If you have the symptoms of an upper respiratory infection, you may want to seek medical attention. Symptoms of this infection may vary from person to person. In some cases, hospitalization is necessary. Severe cases can lead to poor oxygenation and dehydration. Other symptoms may include significant confusion. People with heart or lung conditions are also at increased risk for this condition. Children younger than two years old and older adults with dementia or immunocompromised states are also at greater risk of hospitalization. A physical examination and review of symptoms can help to make a proper diagnosis.
Bacteria or viruses cause upper respiratory infections that inflame the respiratory tract. They usually go away on their own without treatment, but sometimes they require medication to improve. A physical exam by a doctor can help diagnose an infection. They will check the throat and nose and listen to the lungs.
If symptoms are severe, hospitalization may be required. Severe cases may lead to dehydration, poor oxygenation, and confusion. Those with a weakened immune system and those with chronic lung or heart disease may also need to be hospitalized. A doctor will diagnose an upper respiratory infection based on the patient's symptoms and physical examination.

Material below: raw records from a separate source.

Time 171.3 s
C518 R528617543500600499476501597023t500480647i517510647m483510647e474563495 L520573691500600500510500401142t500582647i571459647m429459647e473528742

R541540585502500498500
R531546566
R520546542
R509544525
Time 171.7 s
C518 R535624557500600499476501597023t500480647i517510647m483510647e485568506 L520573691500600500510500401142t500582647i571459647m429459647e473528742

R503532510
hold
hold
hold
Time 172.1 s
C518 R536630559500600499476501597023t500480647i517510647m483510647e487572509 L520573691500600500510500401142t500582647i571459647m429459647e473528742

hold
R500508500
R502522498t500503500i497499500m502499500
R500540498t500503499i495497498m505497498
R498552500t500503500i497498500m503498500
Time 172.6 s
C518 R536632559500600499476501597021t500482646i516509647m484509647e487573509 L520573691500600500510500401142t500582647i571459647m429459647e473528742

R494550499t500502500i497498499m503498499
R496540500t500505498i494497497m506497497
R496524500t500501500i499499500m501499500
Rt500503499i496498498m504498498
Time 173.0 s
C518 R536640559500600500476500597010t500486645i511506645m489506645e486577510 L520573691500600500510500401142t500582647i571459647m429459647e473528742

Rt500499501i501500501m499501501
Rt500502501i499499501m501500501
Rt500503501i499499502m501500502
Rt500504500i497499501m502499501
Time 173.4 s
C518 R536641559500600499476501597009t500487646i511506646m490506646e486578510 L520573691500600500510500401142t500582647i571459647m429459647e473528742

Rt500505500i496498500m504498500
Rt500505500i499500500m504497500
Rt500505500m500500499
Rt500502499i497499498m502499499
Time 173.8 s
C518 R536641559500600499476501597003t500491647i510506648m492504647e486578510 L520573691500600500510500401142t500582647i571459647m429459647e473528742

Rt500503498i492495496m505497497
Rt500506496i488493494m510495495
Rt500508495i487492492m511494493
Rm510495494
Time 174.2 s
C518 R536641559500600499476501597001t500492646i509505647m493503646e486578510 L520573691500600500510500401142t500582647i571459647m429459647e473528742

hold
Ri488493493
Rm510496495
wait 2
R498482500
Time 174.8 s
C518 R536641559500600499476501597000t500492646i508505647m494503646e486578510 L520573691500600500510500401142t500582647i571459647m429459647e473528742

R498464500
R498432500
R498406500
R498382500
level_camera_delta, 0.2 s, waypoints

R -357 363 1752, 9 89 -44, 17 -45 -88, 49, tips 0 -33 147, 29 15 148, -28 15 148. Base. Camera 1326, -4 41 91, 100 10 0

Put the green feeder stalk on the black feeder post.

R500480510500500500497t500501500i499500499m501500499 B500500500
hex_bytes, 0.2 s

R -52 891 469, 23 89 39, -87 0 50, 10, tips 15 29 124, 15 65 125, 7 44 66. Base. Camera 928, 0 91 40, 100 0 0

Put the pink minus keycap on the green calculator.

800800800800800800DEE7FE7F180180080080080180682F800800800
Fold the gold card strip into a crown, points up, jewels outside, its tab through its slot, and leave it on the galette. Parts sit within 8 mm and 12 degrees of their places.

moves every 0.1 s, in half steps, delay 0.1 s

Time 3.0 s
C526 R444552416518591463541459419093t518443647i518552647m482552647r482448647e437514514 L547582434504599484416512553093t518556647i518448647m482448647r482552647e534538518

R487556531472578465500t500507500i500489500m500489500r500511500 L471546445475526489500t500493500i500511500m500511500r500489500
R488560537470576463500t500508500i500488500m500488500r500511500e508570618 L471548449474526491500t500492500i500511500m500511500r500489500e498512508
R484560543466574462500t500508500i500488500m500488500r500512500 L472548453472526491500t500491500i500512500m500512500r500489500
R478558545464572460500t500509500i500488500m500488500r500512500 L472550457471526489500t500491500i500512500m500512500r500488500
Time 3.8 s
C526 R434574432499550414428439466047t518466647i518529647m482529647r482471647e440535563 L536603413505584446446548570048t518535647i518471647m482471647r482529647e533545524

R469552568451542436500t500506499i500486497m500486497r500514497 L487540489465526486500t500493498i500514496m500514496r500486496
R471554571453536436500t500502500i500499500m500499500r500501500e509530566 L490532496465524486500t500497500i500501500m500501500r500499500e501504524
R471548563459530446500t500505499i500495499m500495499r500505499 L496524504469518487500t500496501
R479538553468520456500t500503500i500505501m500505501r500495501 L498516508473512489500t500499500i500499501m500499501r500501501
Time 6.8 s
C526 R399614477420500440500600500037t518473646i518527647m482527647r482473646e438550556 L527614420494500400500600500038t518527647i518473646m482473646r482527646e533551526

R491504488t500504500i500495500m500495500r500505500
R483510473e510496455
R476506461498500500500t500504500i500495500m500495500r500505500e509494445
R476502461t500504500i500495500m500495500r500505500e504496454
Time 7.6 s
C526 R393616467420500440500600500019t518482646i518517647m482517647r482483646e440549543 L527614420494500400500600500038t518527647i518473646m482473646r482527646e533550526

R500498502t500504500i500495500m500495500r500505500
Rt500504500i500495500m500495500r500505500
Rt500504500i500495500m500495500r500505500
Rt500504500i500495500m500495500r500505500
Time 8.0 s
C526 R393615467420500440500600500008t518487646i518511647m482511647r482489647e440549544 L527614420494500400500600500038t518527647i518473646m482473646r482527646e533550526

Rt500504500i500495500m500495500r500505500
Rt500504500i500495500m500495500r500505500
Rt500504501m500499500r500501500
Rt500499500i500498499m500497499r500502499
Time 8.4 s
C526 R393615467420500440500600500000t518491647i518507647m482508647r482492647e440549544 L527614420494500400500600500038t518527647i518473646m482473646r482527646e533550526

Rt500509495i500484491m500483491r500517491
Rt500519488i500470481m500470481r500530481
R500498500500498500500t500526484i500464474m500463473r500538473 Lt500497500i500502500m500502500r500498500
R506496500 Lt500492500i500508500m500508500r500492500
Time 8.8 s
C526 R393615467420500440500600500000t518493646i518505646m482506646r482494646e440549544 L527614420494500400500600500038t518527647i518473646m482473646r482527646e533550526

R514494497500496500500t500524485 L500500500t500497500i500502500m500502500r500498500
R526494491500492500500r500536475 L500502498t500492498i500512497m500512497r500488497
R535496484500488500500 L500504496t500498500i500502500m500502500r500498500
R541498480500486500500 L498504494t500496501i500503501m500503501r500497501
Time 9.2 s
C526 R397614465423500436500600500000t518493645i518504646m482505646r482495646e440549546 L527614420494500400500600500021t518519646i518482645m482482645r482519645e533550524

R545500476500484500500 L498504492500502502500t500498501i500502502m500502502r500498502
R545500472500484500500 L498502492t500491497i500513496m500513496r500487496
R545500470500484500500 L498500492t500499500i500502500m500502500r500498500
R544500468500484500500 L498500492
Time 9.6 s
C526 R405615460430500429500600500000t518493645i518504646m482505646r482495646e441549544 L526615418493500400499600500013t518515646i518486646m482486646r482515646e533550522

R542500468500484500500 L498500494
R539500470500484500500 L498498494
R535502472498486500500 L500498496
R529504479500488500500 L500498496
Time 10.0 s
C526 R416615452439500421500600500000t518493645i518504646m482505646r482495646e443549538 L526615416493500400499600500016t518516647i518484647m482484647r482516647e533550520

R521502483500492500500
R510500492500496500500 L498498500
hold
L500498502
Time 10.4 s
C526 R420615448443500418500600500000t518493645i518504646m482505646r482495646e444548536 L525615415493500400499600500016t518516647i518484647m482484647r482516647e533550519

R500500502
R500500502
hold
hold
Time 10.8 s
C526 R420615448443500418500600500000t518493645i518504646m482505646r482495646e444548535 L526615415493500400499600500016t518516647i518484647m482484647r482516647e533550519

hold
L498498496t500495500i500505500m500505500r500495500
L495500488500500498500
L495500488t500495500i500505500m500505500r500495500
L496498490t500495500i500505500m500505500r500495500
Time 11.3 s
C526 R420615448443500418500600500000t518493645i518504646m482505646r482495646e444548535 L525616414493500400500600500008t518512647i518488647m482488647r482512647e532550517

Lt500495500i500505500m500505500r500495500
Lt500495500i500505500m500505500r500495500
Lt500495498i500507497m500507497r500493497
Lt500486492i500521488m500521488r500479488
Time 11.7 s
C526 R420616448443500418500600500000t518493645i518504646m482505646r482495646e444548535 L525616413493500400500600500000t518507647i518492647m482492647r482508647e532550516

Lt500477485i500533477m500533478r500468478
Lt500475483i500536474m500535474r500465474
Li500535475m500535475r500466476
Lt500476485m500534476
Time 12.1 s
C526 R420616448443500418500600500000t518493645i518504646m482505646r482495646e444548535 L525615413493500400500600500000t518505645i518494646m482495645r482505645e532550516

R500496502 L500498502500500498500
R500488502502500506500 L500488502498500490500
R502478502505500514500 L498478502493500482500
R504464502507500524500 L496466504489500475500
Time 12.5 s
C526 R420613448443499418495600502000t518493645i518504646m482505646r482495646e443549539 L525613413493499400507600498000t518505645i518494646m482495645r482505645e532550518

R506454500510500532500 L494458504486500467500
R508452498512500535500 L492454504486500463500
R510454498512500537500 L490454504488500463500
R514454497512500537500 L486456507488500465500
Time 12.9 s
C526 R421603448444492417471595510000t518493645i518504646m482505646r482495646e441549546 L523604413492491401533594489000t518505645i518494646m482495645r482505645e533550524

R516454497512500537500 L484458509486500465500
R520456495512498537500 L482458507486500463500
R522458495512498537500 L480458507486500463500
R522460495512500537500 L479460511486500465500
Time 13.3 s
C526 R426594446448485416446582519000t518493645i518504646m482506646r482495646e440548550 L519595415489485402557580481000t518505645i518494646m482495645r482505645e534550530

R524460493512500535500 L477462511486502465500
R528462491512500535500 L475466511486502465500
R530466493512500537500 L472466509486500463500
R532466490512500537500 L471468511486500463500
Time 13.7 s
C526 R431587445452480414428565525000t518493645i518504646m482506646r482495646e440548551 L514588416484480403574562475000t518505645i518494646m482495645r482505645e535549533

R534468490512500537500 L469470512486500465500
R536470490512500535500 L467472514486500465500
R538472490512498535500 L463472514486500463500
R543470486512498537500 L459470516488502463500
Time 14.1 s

Viruses cause most upper respiratory infections. Bacteria are less common but cause secondary symptoms. Viruses cause the symptoms by invading the mucous membrane cells. These cells become inflamed and cause the symptoms of the infection. Bacteria also cause a secondary infection if they infect these cells.
Different types of bacteria and viruses can cause an upper respiratory infection. These infectious agents cause respiratory tract inflammation, which causes congestion and coughing. In some cases, inhaled particles can also spread to others. The symptoms of an upper respiratory infection include coughing, sore throat, congestion, and fever. Some people experience more severe conditions, such as pneumonia.
Acute respiratory infections can be caused by bacteria or viruses and can be treated with rest and medications. The most common types of infections are bronchitis, pneumonia, and bronchiolitis. A viral infection, such as a cold, can cause pneumonia and a sore throat. Inflammation of the lungs can also lead to shortness of breath and swollen lymph nodes.
People with a compromised immune system are especially susceptible to URI. Smoking, exposure to industrial chemicals, and other pollutants are all known to damage the upper respiratory system. As a result, it is essential to consult a physician for treatment.
Upper respiratory infection symptoms include swelling inside the nasal cavity, redness in the throat, and white secretions on the tonsils. The throat may also become painful, and you may have enlarged lymph nodes. Other common symptoms include coughing and bad breath. These infections are most often caused by viruses but can also be caused by bacteria. Fortunately, the majority of upper respiratory infections have a favorable outcome. However, they can have adverse effects on certain people, especially those with compromised immune systems and a history of respiratory infections.
Even though most URIs are self-limiting, it is essential to seek proper treatment as soon as the symptoms appear. Initially, treatment for a URTI involves rest and symptomatic treatment at home. The symptoms may linger for two weeks, depending on the type of infection. Rest is essential during this period, but normal activities can be resumed as long as they don't cause pain or discomfort. In addition to rest, the doctor may recommend increased intake of oral fluids to replace fluid lost during the infection. Treatment for a URTI generally continues until the infection is entirely resolved.